FYI, I have incorporated both signing and verification benchmarks into the little test repo with the help of @s-a-y :

https://github.com/truestamp/ed25519-bench

This includes benchmarks for tweetnacl-js, sodium-native, and Node.js crypto sign.

I like the idea of swapping out sodium-native for Node.js native ed25519 signing capability. One of the things that concerned me though was that Node crypto expects its private and public keys to be a KeyObject which is only able to be imported from a pem or der encoded form. This is a PITA, and doesn't easily allow you to setup keys from a 32 byte seed.

However, I found a library that makes easy work of the conversion from a raw byte seed to a keypair in the form that Node crypto expects.

https://github.com/ipfs-shipyard/js-crypto-key-composer

This lib, which is pure JS and has no non-dev dependencies, makes it easy to swap out any use of sodium-native ed25519 sign and verify for the native Node.js crypto lib. I built a little demo compatibility tester which shows that all three of the libs above can be seeded from a single 32 byte value and generate detached signatures that any one of them can also verify.

https://github.com/truestamp/ed25519-bench#compatibility

https://github.com/truestamp/ed25519-bench/blob/master/compat.js

Replacing sodium-native with the Node crypto lib would remove a major dependency (one that even requires a big Warning! in the README.md) in favor of a Node native implementation. The usage of tweetnacl-js can remain unchanged as a fallback.

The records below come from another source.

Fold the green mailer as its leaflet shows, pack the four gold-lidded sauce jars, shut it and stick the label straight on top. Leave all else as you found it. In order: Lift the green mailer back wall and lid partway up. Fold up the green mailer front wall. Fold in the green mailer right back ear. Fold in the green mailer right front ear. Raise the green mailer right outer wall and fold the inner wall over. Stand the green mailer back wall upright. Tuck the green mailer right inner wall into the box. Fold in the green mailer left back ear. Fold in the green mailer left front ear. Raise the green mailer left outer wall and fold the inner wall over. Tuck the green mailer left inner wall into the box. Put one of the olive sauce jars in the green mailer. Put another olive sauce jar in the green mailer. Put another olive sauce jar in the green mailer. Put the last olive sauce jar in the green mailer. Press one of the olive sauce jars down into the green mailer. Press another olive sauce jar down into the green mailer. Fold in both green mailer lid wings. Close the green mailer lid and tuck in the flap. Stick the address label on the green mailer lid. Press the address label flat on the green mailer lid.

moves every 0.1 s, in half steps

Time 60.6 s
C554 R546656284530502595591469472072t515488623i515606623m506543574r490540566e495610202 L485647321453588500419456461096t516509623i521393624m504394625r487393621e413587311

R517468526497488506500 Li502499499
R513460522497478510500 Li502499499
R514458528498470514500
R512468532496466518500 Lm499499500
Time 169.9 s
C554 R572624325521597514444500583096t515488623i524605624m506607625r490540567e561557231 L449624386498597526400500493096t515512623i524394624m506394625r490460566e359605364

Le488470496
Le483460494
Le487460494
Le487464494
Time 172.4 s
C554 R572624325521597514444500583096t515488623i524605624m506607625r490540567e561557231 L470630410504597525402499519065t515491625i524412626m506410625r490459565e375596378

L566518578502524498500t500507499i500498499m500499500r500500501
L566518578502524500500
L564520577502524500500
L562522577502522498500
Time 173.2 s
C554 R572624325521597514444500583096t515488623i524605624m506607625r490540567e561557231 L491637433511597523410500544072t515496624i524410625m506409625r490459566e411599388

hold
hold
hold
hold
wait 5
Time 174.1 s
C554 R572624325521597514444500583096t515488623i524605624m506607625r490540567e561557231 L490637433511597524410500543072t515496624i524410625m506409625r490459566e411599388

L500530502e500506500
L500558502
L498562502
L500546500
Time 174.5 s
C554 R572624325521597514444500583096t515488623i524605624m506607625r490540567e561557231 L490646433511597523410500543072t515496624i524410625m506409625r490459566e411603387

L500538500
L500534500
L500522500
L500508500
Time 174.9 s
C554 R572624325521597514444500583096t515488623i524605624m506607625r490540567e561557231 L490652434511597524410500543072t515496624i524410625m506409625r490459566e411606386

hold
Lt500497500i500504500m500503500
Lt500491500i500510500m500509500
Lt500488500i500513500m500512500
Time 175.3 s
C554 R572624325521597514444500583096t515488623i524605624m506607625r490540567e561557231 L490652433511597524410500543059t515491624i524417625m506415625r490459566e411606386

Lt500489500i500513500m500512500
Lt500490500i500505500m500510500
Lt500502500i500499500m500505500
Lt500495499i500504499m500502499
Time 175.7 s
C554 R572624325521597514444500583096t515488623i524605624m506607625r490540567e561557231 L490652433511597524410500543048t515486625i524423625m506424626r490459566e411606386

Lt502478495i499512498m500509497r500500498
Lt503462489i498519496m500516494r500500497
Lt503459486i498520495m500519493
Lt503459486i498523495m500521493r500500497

As noted, ed25519 signing is supported by Node since LTS version 12. It is in fact the oldest LTS release still supported, which means that if this lib stays aligned with those LTS versions there is no compatibility issue. Especially with the build in fallback to a native JS lib.

grempe commented 2 years ago

I have created a pull request for review which removes the optional dependency on sodium-native (leaving tweetnacl-js in place to handle all sign/verify functions just as it previously did). I would appreciate any comments to see if we can have this merged.